It is not necessary to provide here details on the organisation of the coded speech signals in a mobile communication system, which depends on the kind of system and on the chosen coding rate. On the other hand, for any given system and rate, such organisation is well known to the skilled in the art and can be found in the relevant standards. It is sufficient here to recall that the coded speech signals include spectral information, such as the LPCs or a representation thereof.
In Fig. 2 block VAD&VQE is decomposed into its constituent blocks, namely VAD 40 and VQE 50. VAD 40 has been schematised by a spectral analyser 41 determining the LPC coefficients, an energy analyser 42 and Joint Processing Means including including an Hard Decision Unit 43 and a Soft Decision Unit 45. Said Joint Processing Means being adapted to combine the results of the two analyses and emitting on line 44 a signal indicating the nature of the received speech frame (the so-called VAD flag), which is an input to the Noise Reduction feature of VQE 50.
According to the invention, LPC analyser 41 is directly fed with the coded speech signal frames present on line 14, whereas energy estimator 42 is fed with the decoded signal outgoing from decoder 6 through line 15. The LPC analysis of course depends on the manner in which the LPCs are represented in the coded signal. The energy evaluation and the decision may be performed according to any technique known in the art, for instance as disclosed in the above-mentioned paper of L.R. Rabiner et al.
Performing the LPC analysis directly on the coded signal affords a number of advantages in terms of processing power requirements. In particular, there is no need of dedicating processing power to the reconstruction of the LPC coefficients from the decoded signal: it is sufficient to extract them from the relevant information included in the coded speech signal, which is available on the same board. Besides the greater processing simplicity, also a reduction to at least of one fifth or even less of the information amount to be processed is achieved: indeed, at most 244 bits are to be processed to obtain the LPC coefficients from the coded signal, whereas 1280 bits are to be processed when the linear signal is used.
Under such conditions, the same processor used on the TRAU board for performing all TRAU functions and for managing the so-called tandem free operation (i.e. for dispensing with the transcoding in case of communication between two mobile terminals), for a plurality of speech channels in parallel (for instance 12 channels), can perform in real time, for the same channels, also the voice activity detection by exploiting both the spectral and the energy information, and the subsequent VQE. The resulting detection is more accurate than when only the energy information is exploited and hence also the noise suppression operation is more accurate.
It is to be appreciated that, according to the existing GSM standards, the LPC information in the coded signal is updated every 5 ms. The energy information is computed on the same interval of 5 ms and then the two contributions are jointly processed to take a decision on the nature of audio segment.

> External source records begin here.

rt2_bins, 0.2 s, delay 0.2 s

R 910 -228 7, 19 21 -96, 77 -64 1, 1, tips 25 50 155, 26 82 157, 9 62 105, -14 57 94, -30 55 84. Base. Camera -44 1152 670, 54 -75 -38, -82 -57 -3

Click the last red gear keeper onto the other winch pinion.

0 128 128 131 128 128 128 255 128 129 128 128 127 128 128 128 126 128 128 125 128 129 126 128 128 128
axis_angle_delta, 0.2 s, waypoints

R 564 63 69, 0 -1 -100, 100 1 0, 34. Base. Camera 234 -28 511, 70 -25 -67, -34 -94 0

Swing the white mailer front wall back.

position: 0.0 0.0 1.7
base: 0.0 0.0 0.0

This is denoted by the presence of said Joint Processing Means 43 and 45. For voice quality enhancement the high rate of decisions available at the output of said Hard decision Unit 43 is not necessary and has often a negative impact on audition. Therefore these "hard" decisions are softened through a smoothing process which aims to redefine as "voice" eventual isolated segments of noise among a group of segments of voice and to redefine as "noise" eventual isolated segments of voice among a group of segments of noise. This is the aim of Soft Decision Unit 45 sited immediately after said Hard Decision Unit 43.

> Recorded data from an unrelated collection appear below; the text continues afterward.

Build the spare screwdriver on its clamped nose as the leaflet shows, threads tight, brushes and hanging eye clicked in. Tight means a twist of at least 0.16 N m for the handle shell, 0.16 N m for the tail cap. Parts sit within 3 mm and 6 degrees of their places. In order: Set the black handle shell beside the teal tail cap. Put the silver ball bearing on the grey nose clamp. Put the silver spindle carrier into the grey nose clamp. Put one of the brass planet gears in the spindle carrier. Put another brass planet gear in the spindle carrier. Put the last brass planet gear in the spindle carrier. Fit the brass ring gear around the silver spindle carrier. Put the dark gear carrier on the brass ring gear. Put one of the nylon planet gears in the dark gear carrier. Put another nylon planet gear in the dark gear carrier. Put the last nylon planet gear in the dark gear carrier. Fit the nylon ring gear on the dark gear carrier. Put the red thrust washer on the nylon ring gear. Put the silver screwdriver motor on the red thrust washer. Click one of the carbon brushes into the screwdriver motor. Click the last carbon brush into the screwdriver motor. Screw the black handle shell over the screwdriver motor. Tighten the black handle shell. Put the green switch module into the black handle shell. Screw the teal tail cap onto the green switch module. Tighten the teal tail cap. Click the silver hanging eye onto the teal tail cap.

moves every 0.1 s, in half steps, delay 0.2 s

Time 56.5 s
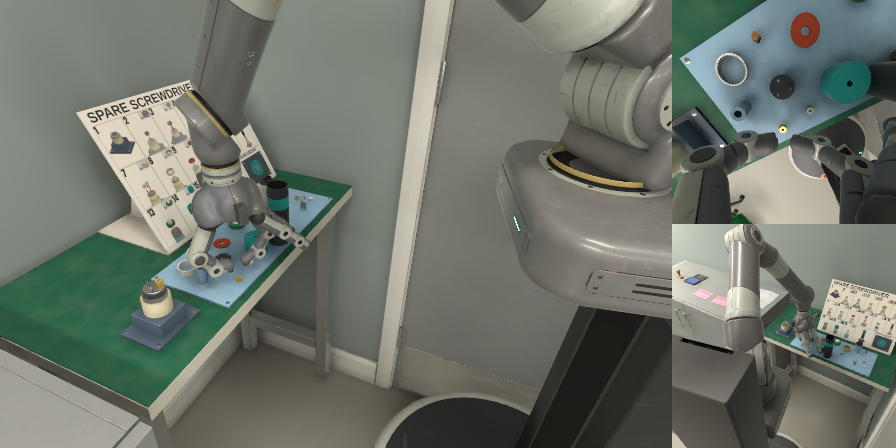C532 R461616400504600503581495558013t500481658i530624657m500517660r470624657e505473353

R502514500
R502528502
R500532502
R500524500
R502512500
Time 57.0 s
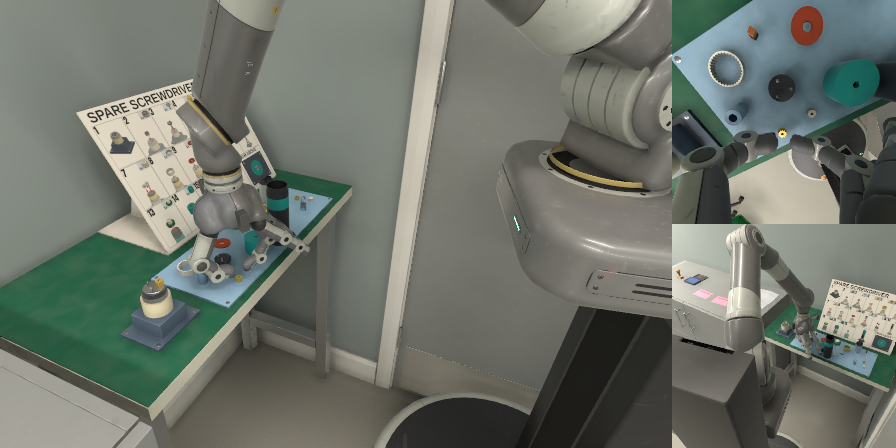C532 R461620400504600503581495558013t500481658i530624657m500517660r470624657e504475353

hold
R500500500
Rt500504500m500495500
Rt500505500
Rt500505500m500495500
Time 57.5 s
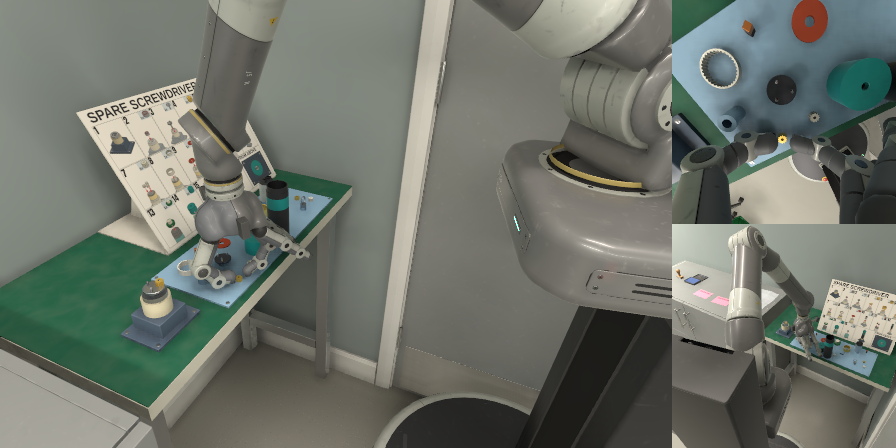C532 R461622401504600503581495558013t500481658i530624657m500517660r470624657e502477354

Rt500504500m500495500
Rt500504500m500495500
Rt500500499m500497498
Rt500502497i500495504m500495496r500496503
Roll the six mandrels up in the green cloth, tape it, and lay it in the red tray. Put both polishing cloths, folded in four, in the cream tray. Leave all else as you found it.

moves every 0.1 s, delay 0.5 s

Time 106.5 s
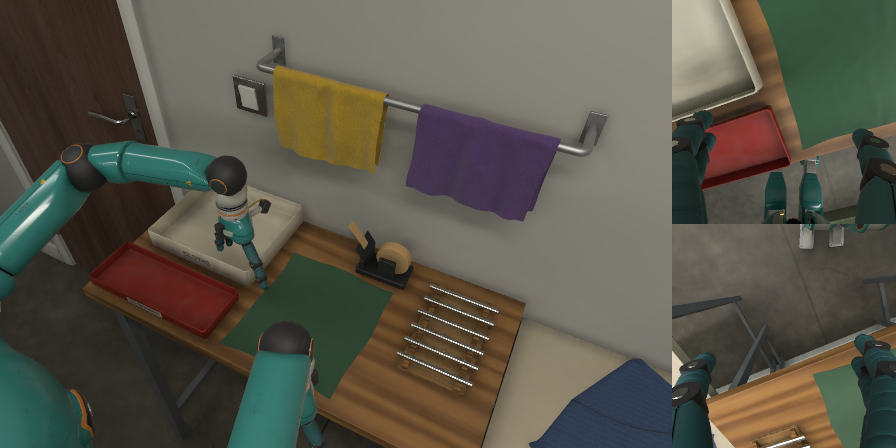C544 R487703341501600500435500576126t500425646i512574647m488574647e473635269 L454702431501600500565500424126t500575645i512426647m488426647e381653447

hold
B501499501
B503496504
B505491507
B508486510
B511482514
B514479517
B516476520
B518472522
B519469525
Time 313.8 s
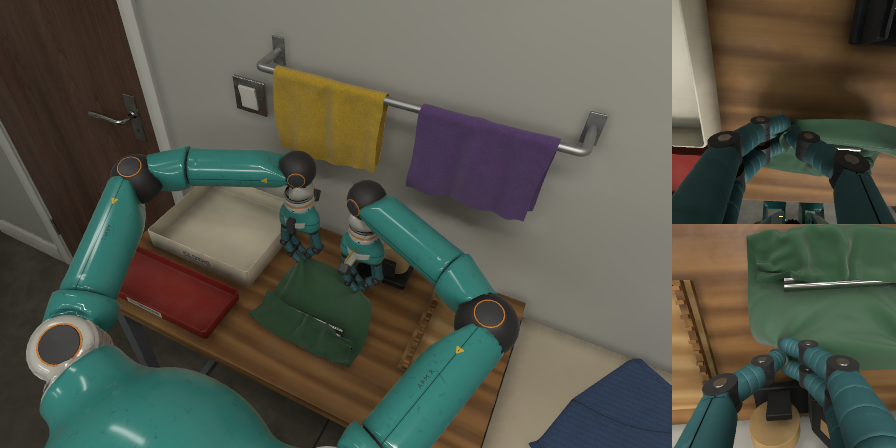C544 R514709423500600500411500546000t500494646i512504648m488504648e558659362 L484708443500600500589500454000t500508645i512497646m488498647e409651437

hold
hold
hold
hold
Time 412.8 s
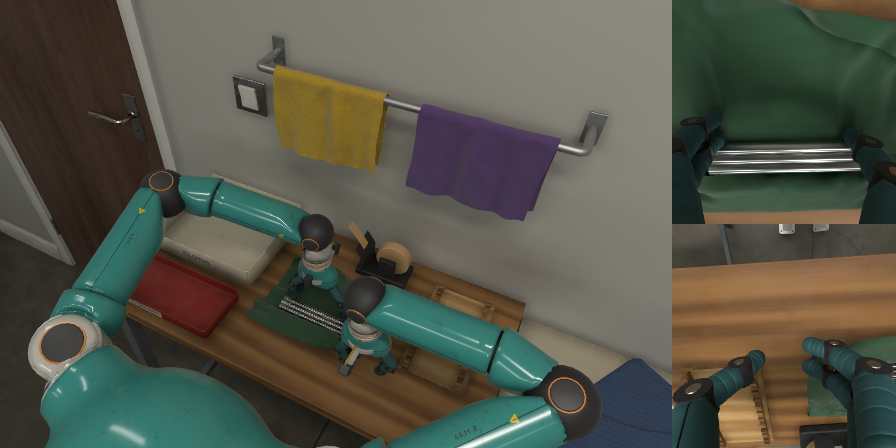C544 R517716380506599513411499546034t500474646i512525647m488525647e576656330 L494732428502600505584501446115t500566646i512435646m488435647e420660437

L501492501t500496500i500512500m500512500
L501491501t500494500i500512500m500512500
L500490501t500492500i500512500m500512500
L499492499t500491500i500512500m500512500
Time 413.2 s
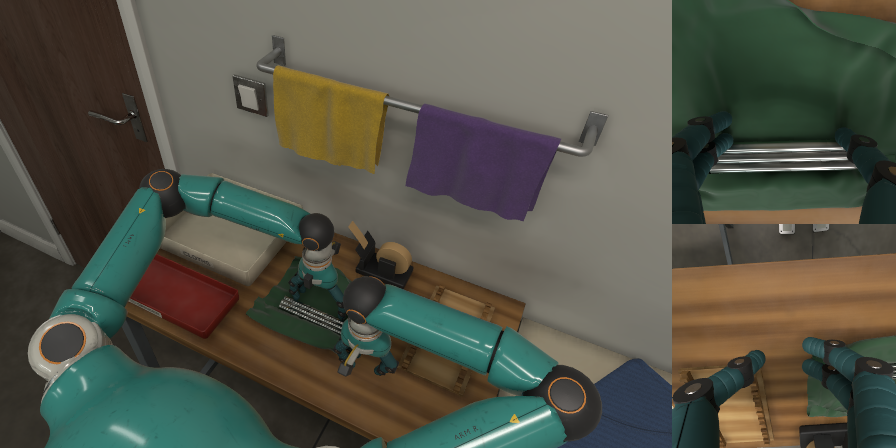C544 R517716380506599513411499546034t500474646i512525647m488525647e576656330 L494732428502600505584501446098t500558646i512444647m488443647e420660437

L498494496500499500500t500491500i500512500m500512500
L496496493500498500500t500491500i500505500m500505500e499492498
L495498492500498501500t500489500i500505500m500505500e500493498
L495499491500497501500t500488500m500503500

It is clear that the above description is given only by way of non-limiting example and that variations and modifications are possible without departing from the scope of the invention. In particular, even if reference has been made to a TRAU unit in a GSM system, what has been said can be applied also to mobile communication systems operating according to other standards. In such case, the energy analysis and spectral analysis should be adapted to the specific requirements of that system. The invention could be used also in other radio communication signals in which a digital coding of speech is adopted and the digitally coded speech signals include spectral information. Moreover, also the energy analysis could be performed on the coded signal, as disclosed in the above-mentioned EP-A 1017042.

Claims

A method of detecting voice activity in a received speech signal in a radio communication system in which speech signals are transmitted in digitally coded form, and a signal representative of the presence or absence of voice activity is generated by submitting the received speech signals to an energetic analysis and a spectral analysis, characterised in that said spectral analysis is performed directly on coded speech signals.

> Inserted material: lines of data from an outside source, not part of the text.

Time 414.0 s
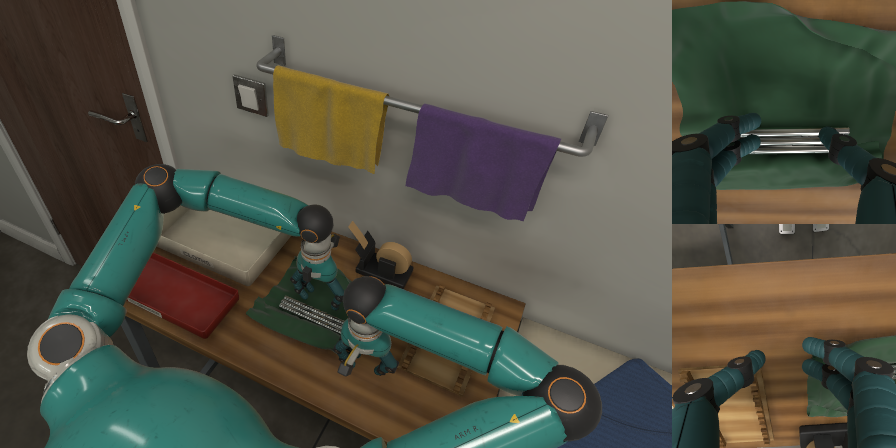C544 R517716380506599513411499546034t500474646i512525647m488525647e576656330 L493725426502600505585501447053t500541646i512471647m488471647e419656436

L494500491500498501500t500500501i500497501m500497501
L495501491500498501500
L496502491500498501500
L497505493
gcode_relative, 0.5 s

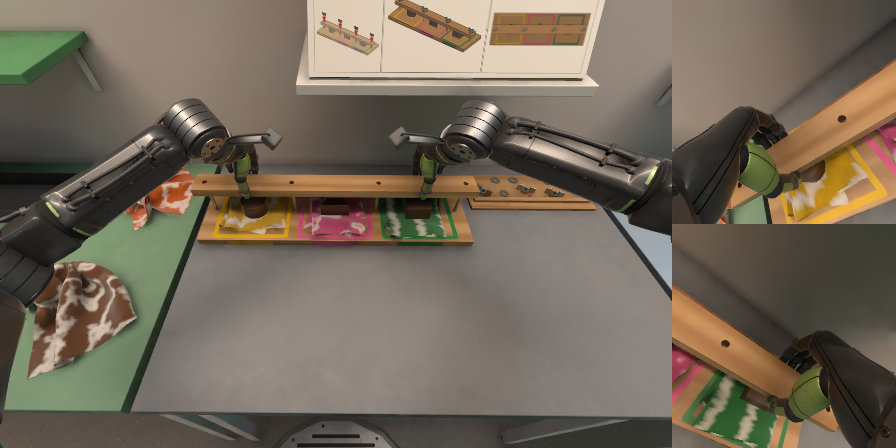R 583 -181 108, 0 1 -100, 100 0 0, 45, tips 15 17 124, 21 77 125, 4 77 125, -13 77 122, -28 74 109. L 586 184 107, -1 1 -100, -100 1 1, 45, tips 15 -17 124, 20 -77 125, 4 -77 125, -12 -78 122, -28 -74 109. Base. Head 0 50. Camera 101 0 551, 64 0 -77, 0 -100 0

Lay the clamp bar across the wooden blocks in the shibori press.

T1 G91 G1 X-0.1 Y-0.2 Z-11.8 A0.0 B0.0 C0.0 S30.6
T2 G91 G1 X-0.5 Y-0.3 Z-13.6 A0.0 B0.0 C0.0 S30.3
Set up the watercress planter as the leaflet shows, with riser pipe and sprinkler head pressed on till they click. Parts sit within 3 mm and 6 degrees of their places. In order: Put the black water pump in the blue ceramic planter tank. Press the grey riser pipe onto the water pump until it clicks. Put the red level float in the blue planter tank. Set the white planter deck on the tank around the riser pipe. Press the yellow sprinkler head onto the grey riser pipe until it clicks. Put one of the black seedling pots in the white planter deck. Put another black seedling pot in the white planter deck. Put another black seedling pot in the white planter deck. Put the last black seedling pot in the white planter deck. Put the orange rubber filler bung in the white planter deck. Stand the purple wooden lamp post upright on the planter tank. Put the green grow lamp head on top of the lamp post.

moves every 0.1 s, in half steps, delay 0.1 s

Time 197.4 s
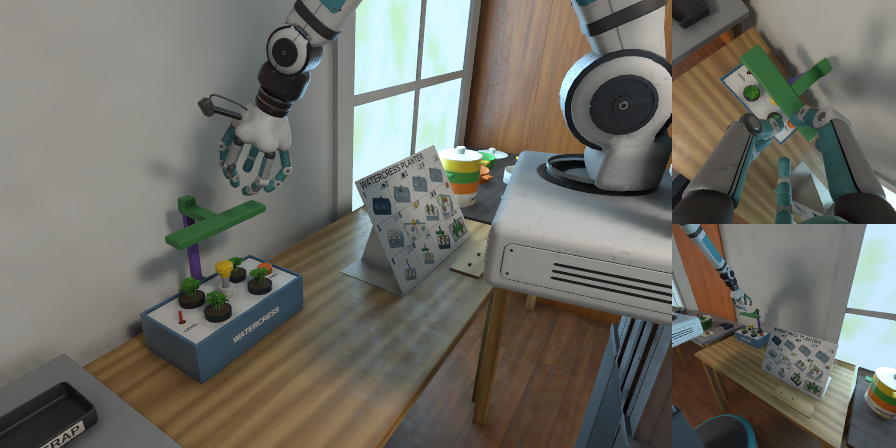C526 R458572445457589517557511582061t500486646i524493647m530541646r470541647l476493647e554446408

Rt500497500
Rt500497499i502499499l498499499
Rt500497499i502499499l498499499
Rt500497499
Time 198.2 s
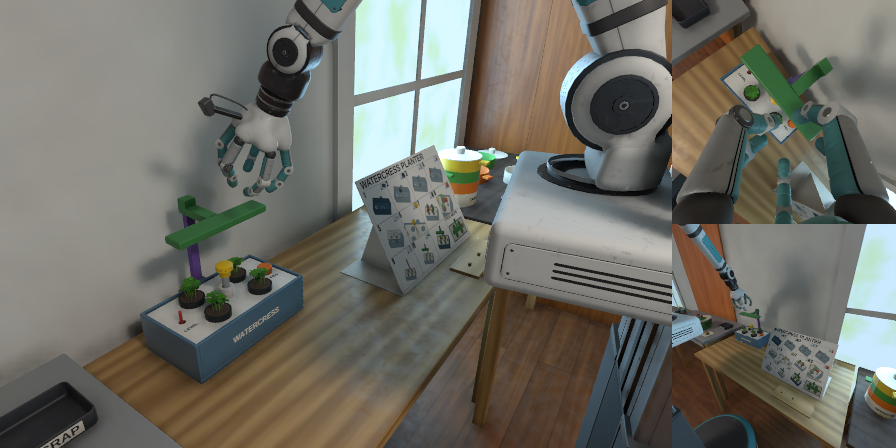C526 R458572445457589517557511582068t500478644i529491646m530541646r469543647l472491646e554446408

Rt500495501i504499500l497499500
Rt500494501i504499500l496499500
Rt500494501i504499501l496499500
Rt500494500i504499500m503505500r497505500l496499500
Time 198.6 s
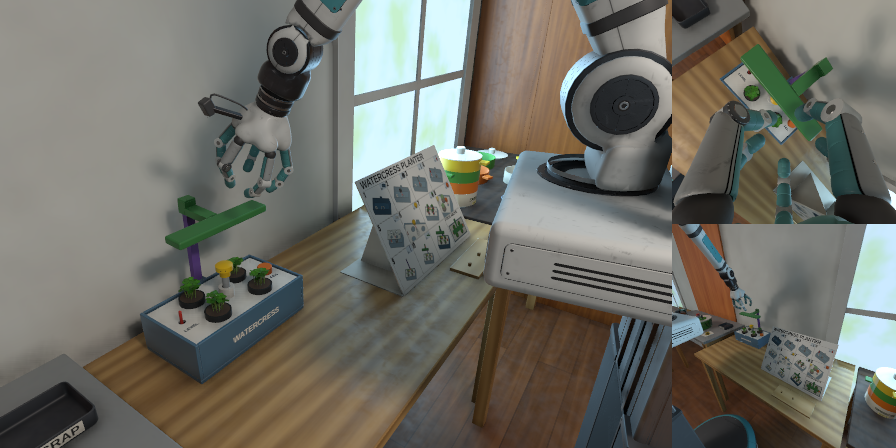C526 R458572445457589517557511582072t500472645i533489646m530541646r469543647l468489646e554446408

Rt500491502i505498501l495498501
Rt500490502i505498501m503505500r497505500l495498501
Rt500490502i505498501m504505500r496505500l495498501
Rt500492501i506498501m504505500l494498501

A method as claimed in claim 1, wherein spectral information in said coded signals is periodically updated, characterised in that speech signal analysis comprises a joint processing of said spectral information with energy information, and generating said signal representative of the presence or absence of voice activity from said joint processing through a softening decision step adapted to smooth the decision's rate.
A method as claimed in claim 1 or 2, characterised in that said radio communication system is a mobile communication system and said signal representative of the presence or absence of voice activity is used to drive a noise reduction feature in a voice quality enhancement operation performed on signals propagating in uplink direction.
A voice activity detector for detecting voice activity in a received speech signal in a radio communication system in which digitally coded speech signals are transmitted, the detector (40) comprising means (41, 42, 43, 45) for performing an energetic analysis and a spectral analysis on the received speech signal and for generating a signal representative of the presence or absence of voice activity based upon the results of said analyses, characterised in that said spectral analysis means (41) are connected directly with a detector input (14) where said coded speech signals are present.
A voice activity detector as claimed in claim 4, wherein spectral information in said coded signal are periodically updated, characterised in that for a joint processing means (43, 45) of both spectral and energetic information are connected among said spectral (42) and energetic (41) analysis means and the output of the voice activity detector.
A voice activity detector as claimed in claim 5, characterised in that said Joint Processing Means are including:

an Hard Decision Unit (43) connected to said means (42) for performing an energetic analysis and to said means (41) for performing a spectral analysis, adapted to joint processing the two input segments and to output an hard noise or voice decision;

a Soft decision Unit (45) connected at the output of said Hard decision Unit (43) and adapted to perform a smoothing process in order to redefine as "voice" eventual isolated segments of noise among a group of segments of voice and to redefine as "noise" eventual isolated segments of voice among a group of segments of noise.
A voice activity detector as claimed in claim 4 to 6 for use in a mobile communication system, characterised in that said detector (40) is located upstream of means (50) performing a voice quality enhancement in the upstream direction of communication, and said signal representative of the presence or absence of voice activity drives noise reduction means in said means (50) performing voice quality enhancement.
A voice activity detector as claimed in claim 7, characterised in that said detector (40) is part, together with said voice quality enhancement means (50), of a unit (2) performing an adaptation of the uplink directed speech signals to the requirements of the control part of the mobile system and possibly of a fixed network and an adaptation of the downlink directed speech signals to the requirements of the radio part of the mobile system.
A voice activity detector as claimed in claim 8, characterised in that it is implemented by the same processor that would be provided for performing speech signal adaptation and voice quality enhancement in parallel for a plurality of speech channels.
A method of voice quality enhancement in a mobile communication system, in which a voice quality enhancement including a noise reduction operation is performed at least for speech signals propagating in uplink direction, characterised in that said noise reduction operation is driven by a signal representative of the presence or absence of voice activity generated by a method of voice activity detection as claimed in any of claims 1 to 3 and/or by a voice activity detector as claimed in any of claims 4 to 8.